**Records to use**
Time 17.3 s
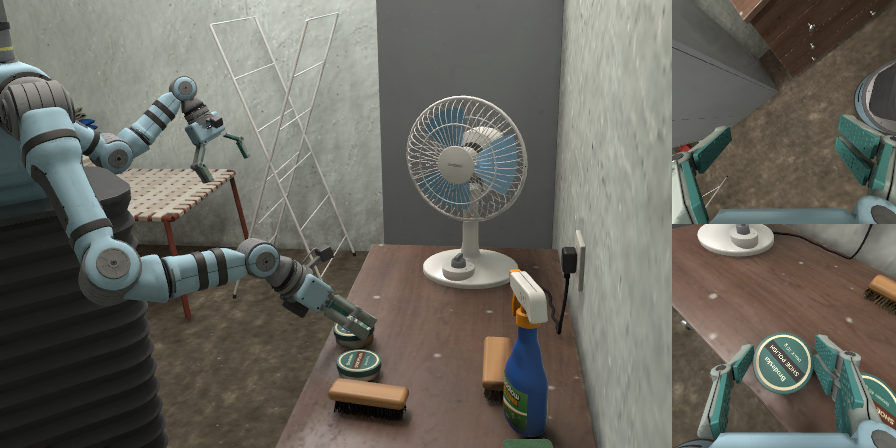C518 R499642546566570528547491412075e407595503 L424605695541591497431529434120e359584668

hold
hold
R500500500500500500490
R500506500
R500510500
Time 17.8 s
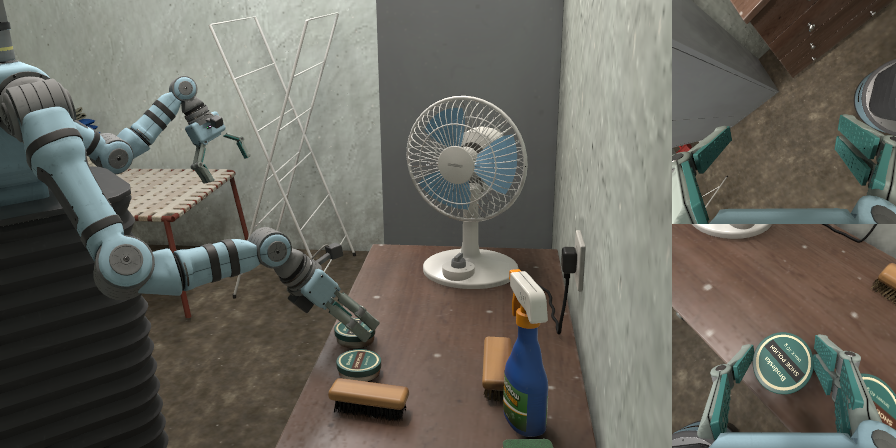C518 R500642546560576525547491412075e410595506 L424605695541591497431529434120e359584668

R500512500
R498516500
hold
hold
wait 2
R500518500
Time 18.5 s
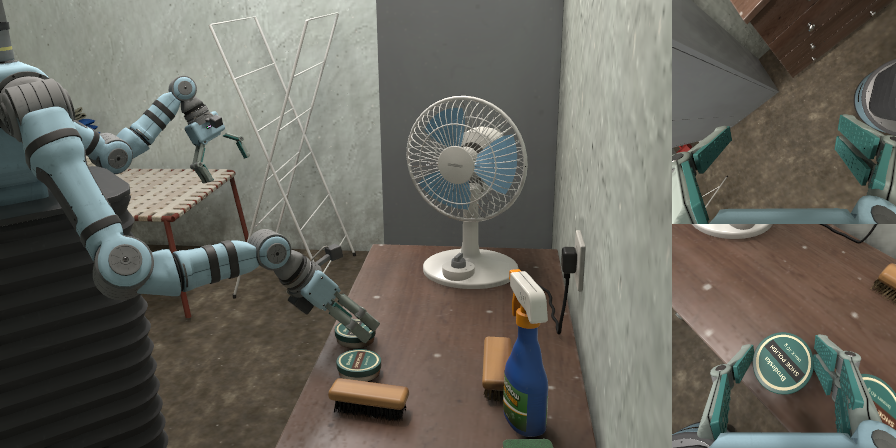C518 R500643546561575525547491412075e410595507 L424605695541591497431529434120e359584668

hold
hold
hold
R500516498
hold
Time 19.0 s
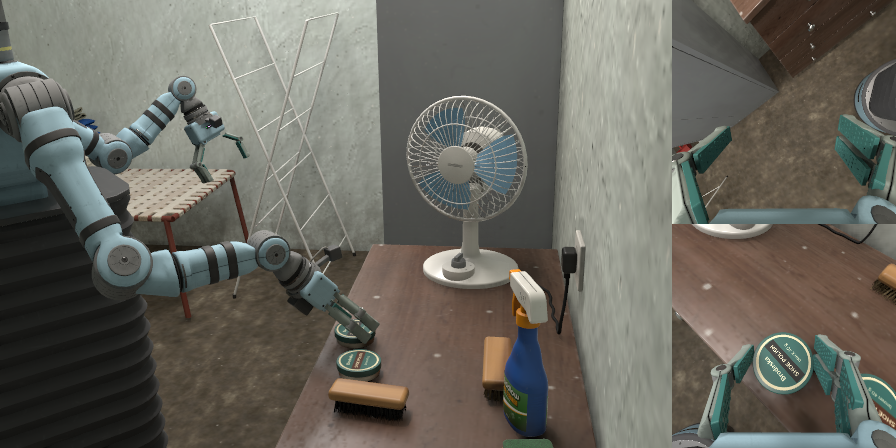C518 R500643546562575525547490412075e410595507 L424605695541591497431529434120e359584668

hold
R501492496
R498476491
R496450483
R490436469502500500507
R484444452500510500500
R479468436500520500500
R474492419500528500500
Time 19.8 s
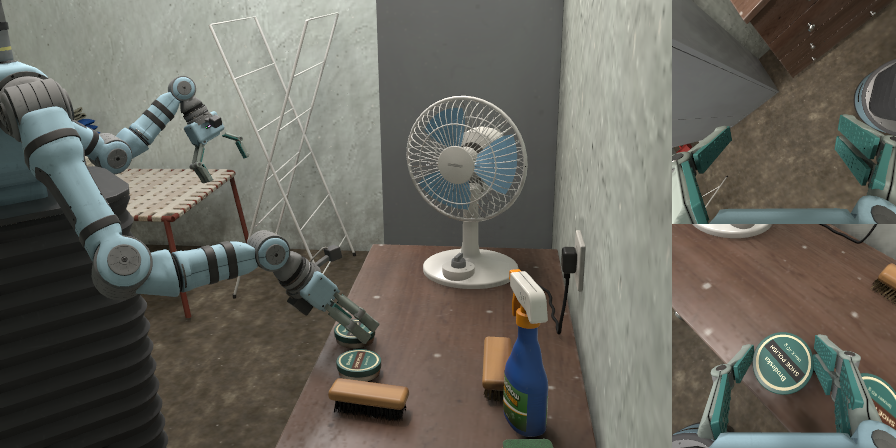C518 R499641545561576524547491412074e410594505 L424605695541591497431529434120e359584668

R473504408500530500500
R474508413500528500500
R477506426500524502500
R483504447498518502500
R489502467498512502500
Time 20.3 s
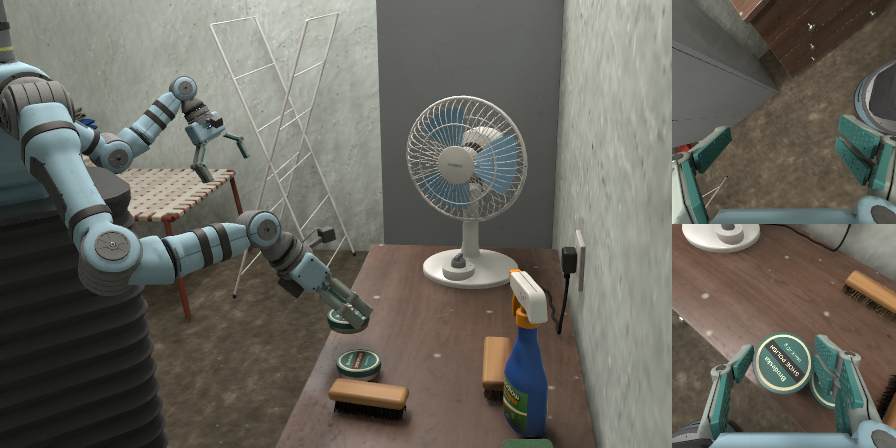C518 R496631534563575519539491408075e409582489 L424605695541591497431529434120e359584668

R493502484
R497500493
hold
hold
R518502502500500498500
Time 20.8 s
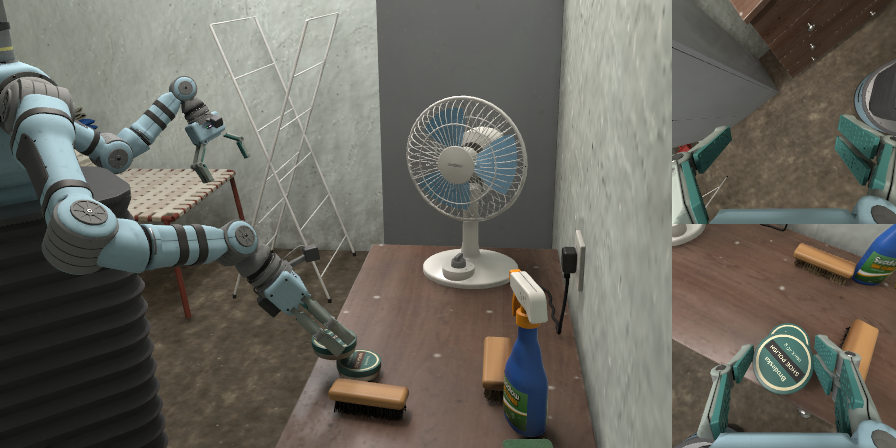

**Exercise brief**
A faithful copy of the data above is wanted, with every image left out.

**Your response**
Time 17.3 s
C518 R499642546566570528547491412075e407595503 L424605695541591497431529434120e359584668

hold
hold
R500500500500500500490
R500506500
R500510500
Time 17.8 s
C518 R500642546560576525547491412075e410595506 L424605695541591497431529434120e359584668

R500512500
R498516500
hold
hold
wait 2
R500518500
Time 18.5 s
C518 R500643546561575525547491412075e410595507 L424605695541591497431529434120e359584668

hold
hold
hold
R500516498
hold
Time 19.0 s
C518 R500643546562575525547490412075e410595507 L424605695541591497431529434120e359584668

hold
R501492496
R498476491
R496450483
R490436469502500500507
R484444452500510500500
R479468436500520500500
R474492419500528500500
Time 19.8 s
C518 R499641545561576524547491412074e410594505 L424605695541591497431529434120e359584668

R473504408500530500500
R474508413500528500500
R477506426500524502500
R483504447498518502500
R489502467498512502500
Time 20.3 s
C518 R496631534563575519539491408075e409582489 L424605695541591497431529434120e359584668

R493502484
R497500493
hold
hold
R518502502500500498500
Time 20.8 s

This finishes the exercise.